5. Un cuerpo enfermo demuestra que la mente no ha sanado. 2Un milagro de curación prueba que la separación no tiene efectos. 3Creerás en aquello que le quieras probar a tu hermano. 4El poder de tu testimonio procede de tus creencias. 5Y todo lo que dices, haces o piensas no hace sino dar testimonio de lo que le enseñas a él. 6Tu cuerpo puede ser el medio para demostrar que nunca ha sufrido por causa de él. 7Y al sanar puede ofrecerle un mudo testimonio de su inocencia. 8Este testimonio es el que puede hablar con más elocuencia que mil lenguas juntas, 9pues le prueba que ha sido perdonado.

6. Un milagro no le puede ofrecer menos a él de lo que te ha dado a ti. 2De esta manera, tu curación demuestra que tu mente ha sanado y que ha perdonado lo que tu hermano no hizo. 3Y así, él se convence de que jamás perdió su inocencia y sana junto con­tigo. 4El milagro deshace de este modo todas las cosas que, según el mundo, jamás podrían deshacerse. 5Y la desesperanza y la muerte no pueden sino desaparecer ante el ancestral clarín que llama a la vida. 6Esta llamada es mucho más poderosa que las débiles y miserables súplicas de la muerte y la culpabilidad. 7La ancestral llamada que el Padre le hace a Su Hijo, y el Hijo a los suyos, será la última trompeta que el mundo jamás oirá. 8Hermano, la muerte no existe. 9Y aprenderás esto cuando tu único deseo sea mostrarle a tu hermano que él jamás te hirió. 10Él cree que tiene las manos manchadas de tu sangre, y, por lo tanto, que está condenado. 11Mas se te ha concedido poder mostrarle, mediante tu curación, que su culpabilidad no es sino la trama de un sueño absurdo.

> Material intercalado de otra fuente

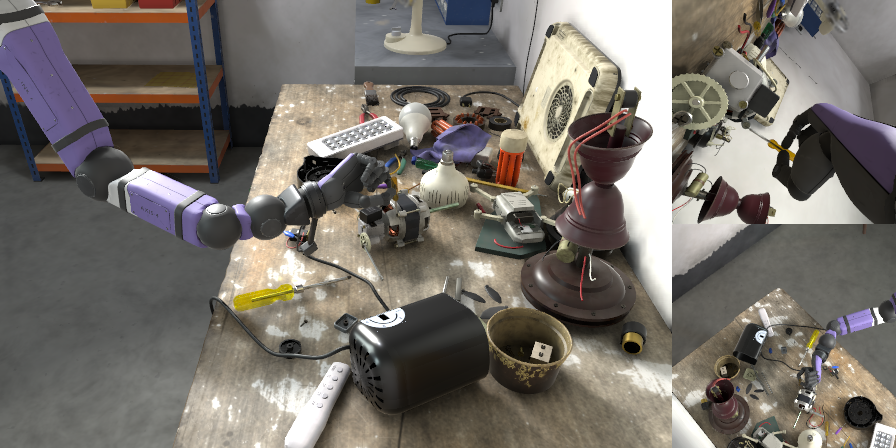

7. ¡Cuán justos son los milagros! 2Pues os otorgan a ti y a tu her­mano el mismo regalo de absoluta liberación de la culpabilidad. 3Tu curación os evita dolor a ti y a él, y sanas porque le deseaste el bien. 4Ésta es la ley que el milagro obedece: la curación no ve diferencias en absoluto. 5No procede de la compasión, sino del amor. 6Y el amor quiere probar que todo sufrimiento no es sino una vana imaginación, un absurdo deseo sin consecuencia alguna. 7Tu salud es uno de los resultados de tu deseo de no ver a tu hermano con las manos manchadas de sangre, ni de ver culpabilidad en su corazón apesadumbrado por la prueba del pecado. 8lo que deseas se te concede para que lo puedas ver.

8. El "costo" de tu serenidad es la suya. 2Este es el "precio" que el Espíritu Santo y el mundo interpretan de manera diferente. 3El mundo lo percibe como una afirmación del "hecho" de que con tu salvación se sacrifica la suya. 4El Espíritu Santo sabe que tu curación da testimonio de la suya y de que no puede hallarse aparte de ella en absoluto. 5Mientras tu hermano consienta sufrir, tú no podrás sanar. 6Mas tú le puedes mostrar que su sufrimiento no tiene ningún propósito ni causa alguna. 7Muéstrale que has sanado, y él no consentirá sufrir por más tiempo. 8Pues su inocencia habrá quedado clara ante sus propios ojos y ante los tuyos. 9Y la risa reemplazará a vuestros lamentos, pues el Hijo de Dios habrá recordado que él es el Hijo de Dios.


9. ¿Quién tiene, entonces, miedo de sanar? 2Sólo aquellos para quienes el sacrificio y el dolor de su hermano representan su pro­pia serenidad. 3Su propia impotencia y debilidad sirven de base para justificar el dolor de su hermano. 4El constante aguijón de culpabilidad que su hermano experimenta sirve para probar que él es un esclavo, pero que ellos son libres. 5El constante dolor que sufren es la prueba de que ellos son libres porque pueden mantener cautivo a su hermano. 6Y desean la enfermedad para evitar que la balanza del sacrificio se incline a favor de aquél. 7¿Cómo se podría persuadir al Espíritu Santo para que se detuviese por un instante, o incluso menos, a razonar con semejantes argumentos en favor de la enfermedad? 8¿Y es acaso menester demorar tu curación porque te detengas a escuchar a la demencia?